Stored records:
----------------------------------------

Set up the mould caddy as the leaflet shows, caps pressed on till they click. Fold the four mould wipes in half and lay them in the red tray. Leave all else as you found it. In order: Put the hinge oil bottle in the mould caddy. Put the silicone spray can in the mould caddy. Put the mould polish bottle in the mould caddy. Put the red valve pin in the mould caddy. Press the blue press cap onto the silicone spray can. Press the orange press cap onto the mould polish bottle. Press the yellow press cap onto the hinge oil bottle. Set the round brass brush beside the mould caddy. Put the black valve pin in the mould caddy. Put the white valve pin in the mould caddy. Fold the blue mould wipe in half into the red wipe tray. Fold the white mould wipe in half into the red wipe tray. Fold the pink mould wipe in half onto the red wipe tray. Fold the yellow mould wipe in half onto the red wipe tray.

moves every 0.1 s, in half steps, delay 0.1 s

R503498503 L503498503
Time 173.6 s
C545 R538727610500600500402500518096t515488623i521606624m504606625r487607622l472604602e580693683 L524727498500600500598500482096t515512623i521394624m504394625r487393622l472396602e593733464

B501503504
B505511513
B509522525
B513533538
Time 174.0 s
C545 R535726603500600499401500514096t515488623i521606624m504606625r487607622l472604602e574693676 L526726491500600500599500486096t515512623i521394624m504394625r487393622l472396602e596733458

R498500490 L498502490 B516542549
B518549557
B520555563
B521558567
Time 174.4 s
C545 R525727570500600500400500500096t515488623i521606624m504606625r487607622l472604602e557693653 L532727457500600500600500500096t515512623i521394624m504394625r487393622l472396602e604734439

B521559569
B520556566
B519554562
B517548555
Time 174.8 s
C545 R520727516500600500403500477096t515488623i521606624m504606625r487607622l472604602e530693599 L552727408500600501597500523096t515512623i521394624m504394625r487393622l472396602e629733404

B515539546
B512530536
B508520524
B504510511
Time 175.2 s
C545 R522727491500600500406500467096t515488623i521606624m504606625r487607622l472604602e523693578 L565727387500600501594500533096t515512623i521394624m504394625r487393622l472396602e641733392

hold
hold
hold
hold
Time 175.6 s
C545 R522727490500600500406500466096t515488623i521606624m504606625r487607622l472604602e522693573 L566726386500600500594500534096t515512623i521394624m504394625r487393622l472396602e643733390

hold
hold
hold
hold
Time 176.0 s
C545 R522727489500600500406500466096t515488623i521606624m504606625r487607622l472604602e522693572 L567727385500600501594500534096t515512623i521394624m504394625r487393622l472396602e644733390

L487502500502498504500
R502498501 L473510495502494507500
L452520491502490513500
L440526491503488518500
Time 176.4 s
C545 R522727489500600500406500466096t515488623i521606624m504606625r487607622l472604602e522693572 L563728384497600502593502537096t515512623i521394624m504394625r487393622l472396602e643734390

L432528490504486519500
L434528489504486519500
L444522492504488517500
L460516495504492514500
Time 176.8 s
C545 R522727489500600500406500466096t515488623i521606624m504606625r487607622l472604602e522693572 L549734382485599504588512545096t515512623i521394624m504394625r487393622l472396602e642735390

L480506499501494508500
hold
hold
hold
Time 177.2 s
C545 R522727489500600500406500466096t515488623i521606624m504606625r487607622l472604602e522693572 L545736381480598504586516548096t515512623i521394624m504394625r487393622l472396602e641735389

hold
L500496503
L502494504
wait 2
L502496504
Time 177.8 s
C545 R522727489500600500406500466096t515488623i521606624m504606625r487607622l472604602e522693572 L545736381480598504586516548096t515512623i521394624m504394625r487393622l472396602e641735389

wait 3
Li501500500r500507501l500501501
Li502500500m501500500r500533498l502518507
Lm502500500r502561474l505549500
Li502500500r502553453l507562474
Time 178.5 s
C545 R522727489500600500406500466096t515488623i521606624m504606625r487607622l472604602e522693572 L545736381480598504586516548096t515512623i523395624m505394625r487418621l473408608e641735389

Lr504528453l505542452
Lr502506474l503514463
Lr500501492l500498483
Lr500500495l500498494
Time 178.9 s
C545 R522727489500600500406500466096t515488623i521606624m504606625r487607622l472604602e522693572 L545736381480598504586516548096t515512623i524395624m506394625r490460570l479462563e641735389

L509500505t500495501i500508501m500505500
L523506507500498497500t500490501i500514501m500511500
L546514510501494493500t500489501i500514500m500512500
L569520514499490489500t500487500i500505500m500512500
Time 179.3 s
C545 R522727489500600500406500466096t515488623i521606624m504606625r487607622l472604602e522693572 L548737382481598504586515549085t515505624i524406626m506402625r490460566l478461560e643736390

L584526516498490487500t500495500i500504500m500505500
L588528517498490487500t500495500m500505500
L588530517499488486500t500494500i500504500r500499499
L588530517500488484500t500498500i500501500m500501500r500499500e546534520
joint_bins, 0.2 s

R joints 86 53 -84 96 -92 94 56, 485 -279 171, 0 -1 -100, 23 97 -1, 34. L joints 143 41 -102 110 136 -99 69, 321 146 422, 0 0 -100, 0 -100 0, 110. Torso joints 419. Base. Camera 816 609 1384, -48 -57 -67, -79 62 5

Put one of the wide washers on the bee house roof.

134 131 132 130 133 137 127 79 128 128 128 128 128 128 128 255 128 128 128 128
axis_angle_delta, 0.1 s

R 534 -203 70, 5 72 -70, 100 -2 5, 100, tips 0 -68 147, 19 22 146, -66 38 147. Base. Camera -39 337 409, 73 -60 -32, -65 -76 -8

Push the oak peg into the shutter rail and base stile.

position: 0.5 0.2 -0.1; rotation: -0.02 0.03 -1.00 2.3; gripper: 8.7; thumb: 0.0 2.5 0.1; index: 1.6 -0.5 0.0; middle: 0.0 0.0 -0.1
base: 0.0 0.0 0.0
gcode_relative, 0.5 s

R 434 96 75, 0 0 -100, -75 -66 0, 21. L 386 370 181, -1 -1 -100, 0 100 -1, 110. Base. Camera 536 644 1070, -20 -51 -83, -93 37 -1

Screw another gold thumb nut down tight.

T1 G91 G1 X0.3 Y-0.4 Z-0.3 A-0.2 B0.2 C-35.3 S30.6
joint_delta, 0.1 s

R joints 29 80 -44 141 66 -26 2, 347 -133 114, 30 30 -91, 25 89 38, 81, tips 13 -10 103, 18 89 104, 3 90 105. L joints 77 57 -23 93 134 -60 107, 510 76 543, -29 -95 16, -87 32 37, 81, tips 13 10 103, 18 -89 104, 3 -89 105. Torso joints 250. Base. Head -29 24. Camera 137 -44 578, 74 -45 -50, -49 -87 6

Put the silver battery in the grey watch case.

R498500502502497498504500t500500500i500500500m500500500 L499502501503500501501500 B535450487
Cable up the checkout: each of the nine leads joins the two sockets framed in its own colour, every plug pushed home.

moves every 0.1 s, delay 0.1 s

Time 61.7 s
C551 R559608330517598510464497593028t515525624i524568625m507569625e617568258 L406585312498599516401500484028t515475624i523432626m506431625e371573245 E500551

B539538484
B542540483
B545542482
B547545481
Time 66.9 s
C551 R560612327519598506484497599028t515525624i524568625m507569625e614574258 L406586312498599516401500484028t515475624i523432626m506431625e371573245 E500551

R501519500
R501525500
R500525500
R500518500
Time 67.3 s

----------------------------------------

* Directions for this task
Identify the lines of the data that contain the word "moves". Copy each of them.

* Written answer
moves every 0.1 s, in half steps, delay 0.1 s
moves every 0.1 s, delay 0.1 s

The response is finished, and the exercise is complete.